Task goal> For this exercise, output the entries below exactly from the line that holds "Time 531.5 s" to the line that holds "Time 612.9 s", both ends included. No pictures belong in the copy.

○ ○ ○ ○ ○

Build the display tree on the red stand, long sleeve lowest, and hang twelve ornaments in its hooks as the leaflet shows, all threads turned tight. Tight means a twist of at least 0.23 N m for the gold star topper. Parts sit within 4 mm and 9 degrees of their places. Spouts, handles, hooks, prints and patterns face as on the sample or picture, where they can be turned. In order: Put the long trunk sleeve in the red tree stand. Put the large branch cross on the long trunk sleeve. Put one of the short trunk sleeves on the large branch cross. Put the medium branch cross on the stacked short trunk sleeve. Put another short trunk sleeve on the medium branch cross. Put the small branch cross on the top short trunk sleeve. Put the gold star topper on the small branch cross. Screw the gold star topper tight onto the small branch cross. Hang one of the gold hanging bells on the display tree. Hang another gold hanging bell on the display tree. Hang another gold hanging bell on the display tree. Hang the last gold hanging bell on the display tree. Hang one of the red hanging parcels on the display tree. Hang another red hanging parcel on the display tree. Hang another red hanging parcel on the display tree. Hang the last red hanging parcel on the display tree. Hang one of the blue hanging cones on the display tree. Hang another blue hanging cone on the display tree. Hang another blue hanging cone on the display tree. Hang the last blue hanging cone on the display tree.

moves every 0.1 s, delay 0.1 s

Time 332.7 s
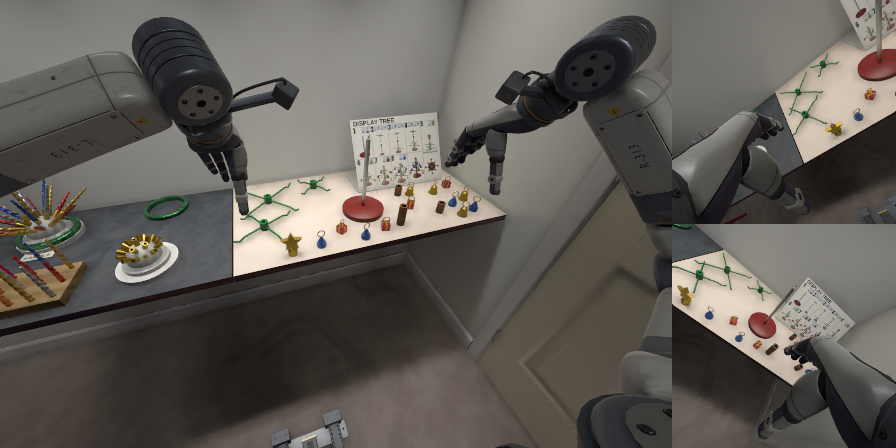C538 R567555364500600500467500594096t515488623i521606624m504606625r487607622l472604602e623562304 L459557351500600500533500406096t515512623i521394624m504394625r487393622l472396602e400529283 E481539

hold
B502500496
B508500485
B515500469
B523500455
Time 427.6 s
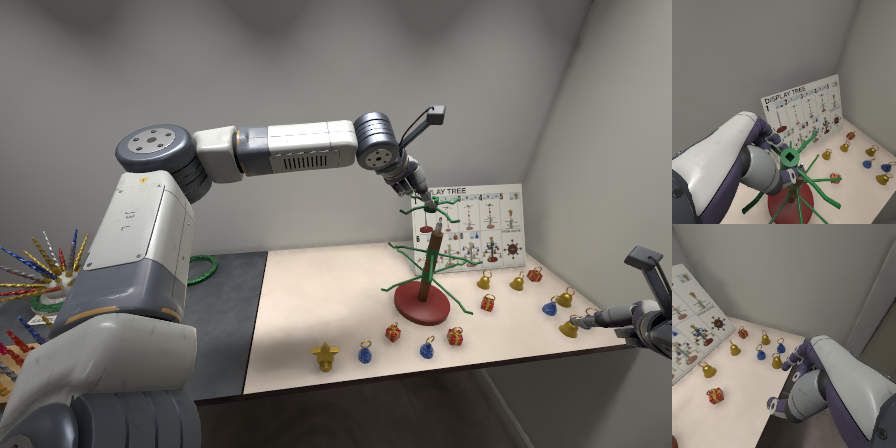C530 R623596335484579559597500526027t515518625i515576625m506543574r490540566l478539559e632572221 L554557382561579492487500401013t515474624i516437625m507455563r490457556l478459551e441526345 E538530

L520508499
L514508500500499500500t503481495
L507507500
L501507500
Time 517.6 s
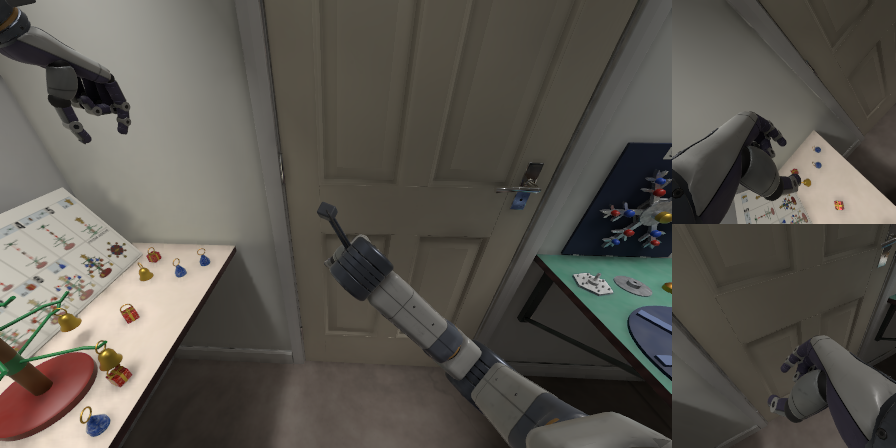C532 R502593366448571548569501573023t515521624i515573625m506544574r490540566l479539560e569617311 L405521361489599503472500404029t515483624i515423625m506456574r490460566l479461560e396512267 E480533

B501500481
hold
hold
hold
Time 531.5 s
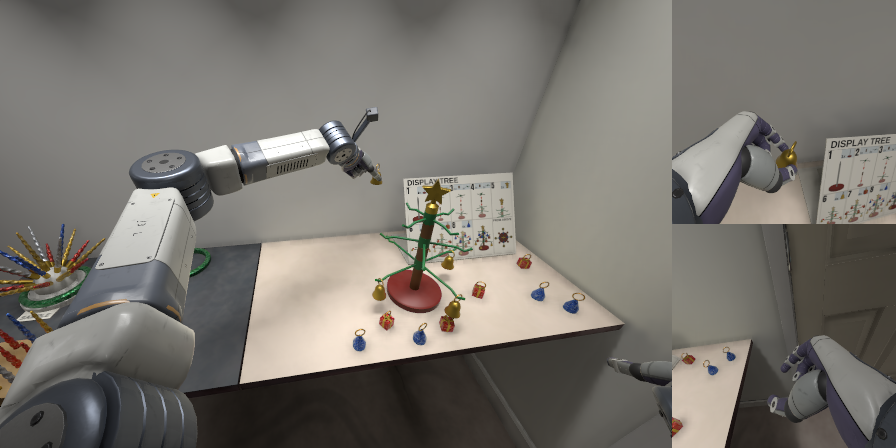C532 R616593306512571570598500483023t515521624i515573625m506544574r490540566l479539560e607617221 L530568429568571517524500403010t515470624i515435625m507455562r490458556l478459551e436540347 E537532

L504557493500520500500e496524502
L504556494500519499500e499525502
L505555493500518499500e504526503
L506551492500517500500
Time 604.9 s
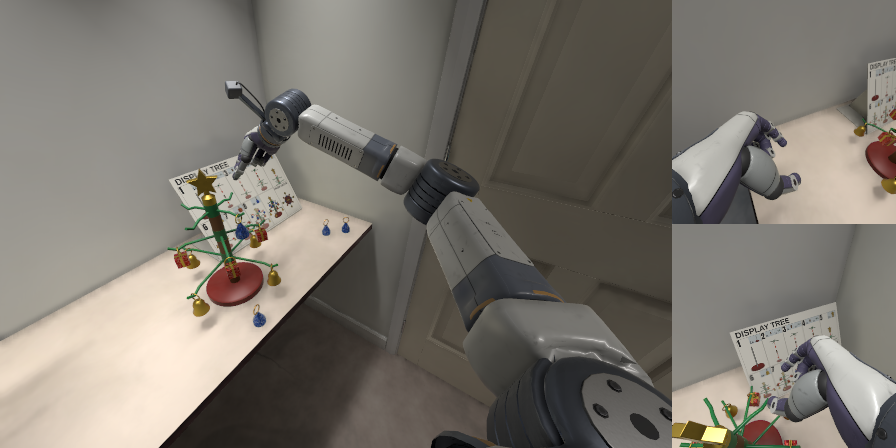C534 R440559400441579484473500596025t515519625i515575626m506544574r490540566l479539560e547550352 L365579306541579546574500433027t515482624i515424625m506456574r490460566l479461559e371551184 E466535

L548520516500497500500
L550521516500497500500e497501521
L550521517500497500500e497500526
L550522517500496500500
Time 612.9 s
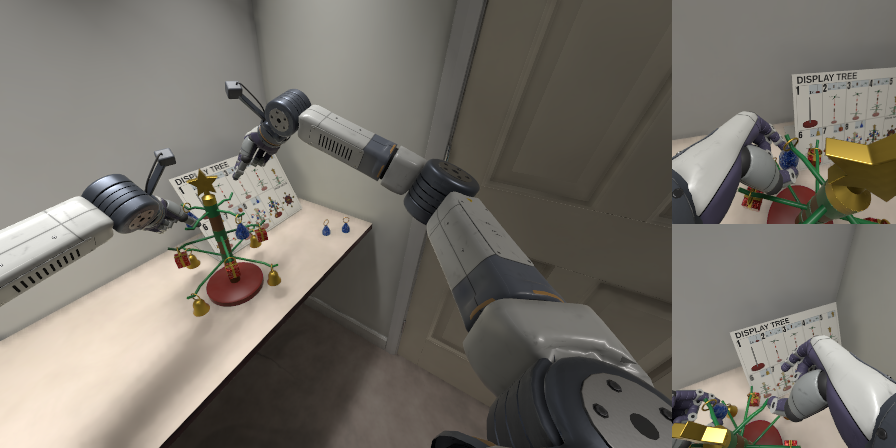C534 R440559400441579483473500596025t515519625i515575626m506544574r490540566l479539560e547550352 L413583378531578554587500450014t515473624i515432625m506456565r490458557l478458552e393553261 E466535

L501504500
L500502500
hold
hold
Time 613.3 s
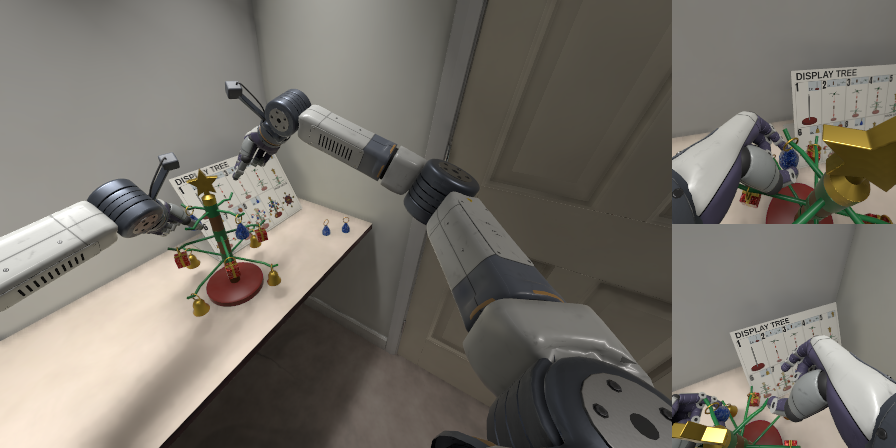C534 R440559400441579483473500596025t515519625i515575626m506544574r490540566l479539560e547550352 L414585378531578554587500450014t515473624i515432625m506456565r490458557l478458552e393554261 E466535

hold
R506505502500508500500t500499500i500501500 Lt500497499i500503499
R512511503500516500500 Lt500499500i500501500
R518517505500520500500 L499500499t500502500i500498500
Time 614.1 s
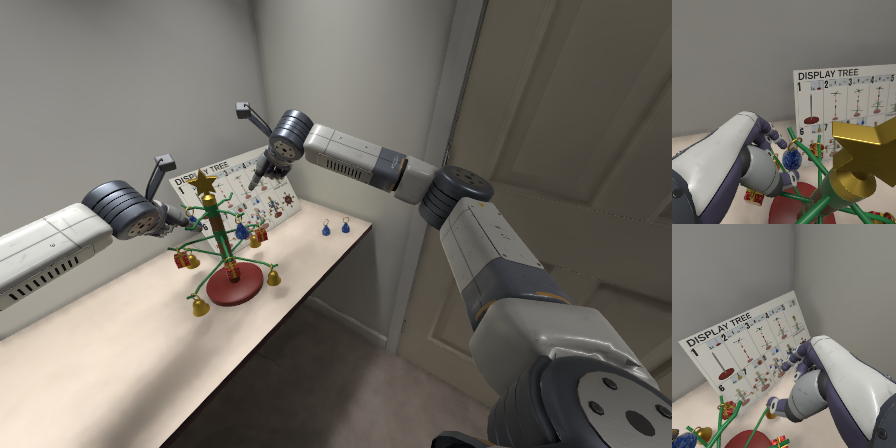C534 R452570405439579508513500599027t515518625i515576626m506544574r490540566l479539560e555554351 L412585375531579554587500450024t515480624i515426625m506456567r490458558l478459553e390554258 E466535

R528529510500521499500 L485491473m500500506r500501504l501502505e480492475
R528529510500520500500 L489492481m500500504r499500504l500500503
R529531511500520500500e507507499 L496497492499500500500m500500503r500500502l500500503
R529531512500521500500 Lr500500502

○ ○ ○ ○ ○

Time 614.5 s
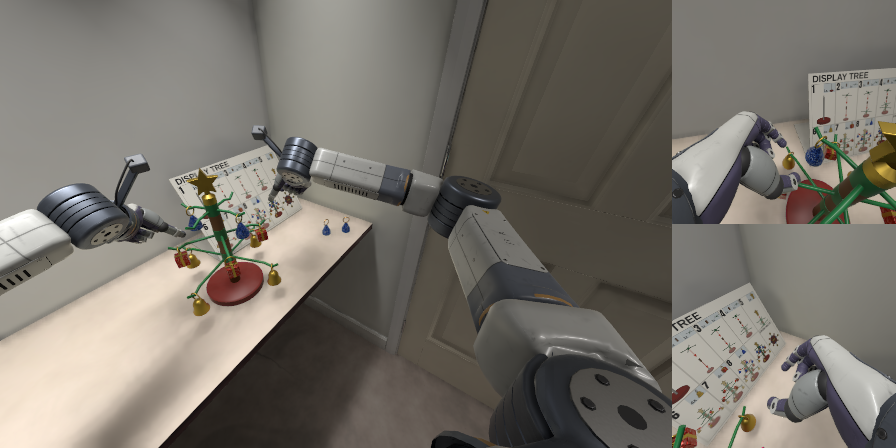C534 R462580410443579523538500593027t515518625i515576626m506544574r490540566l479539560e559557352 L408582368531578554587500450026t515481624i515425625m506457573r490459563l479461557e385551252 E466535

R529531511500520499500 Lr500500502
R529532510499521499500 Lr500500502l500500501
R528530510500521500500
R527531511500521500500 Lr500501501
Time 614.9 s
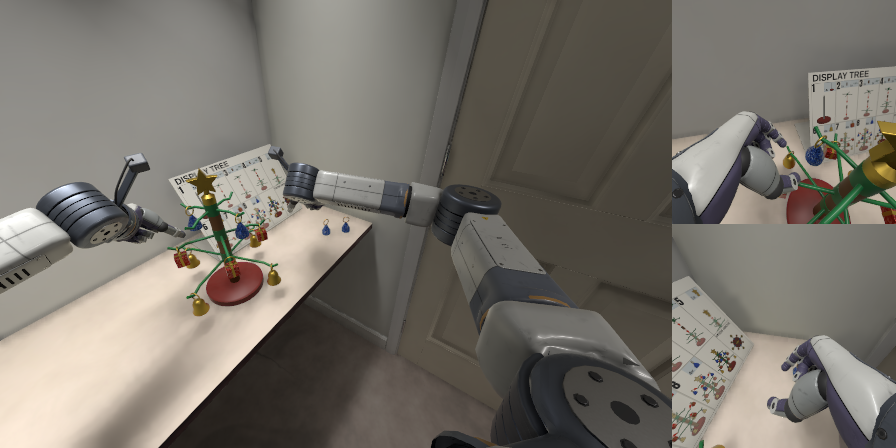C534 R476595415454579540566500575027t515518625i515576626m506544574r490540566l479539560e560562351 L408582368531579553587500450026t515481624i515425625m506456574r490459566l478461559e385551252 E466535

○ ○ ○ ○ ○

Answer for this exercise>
Time 531.5 s
C532 R616593306512571570598500483023t515521624i515573625m506544574r490540566l479539560e607617221 L530568429568571517524500403010t515470624i515435625m507455562r490458556l478459551e436540347 E537532

L504557493500520500500e496524502
L504556494500519499500e499525502
L505555493500518499500e504526503
L506551492500517500500
Time 604.9 s
C534 R440559400441579484473500596025t515519625i515575626m506544574r490540566l479539560e547550352 L365579306541579546574500433027t515482624i515424625m506456574r490460566l479461559e371551184 E466535

L548520516500497500500
L550521516500497500500e497501521
L550521517500497500500e497500526
L550522517500496500500
Time 612.9 s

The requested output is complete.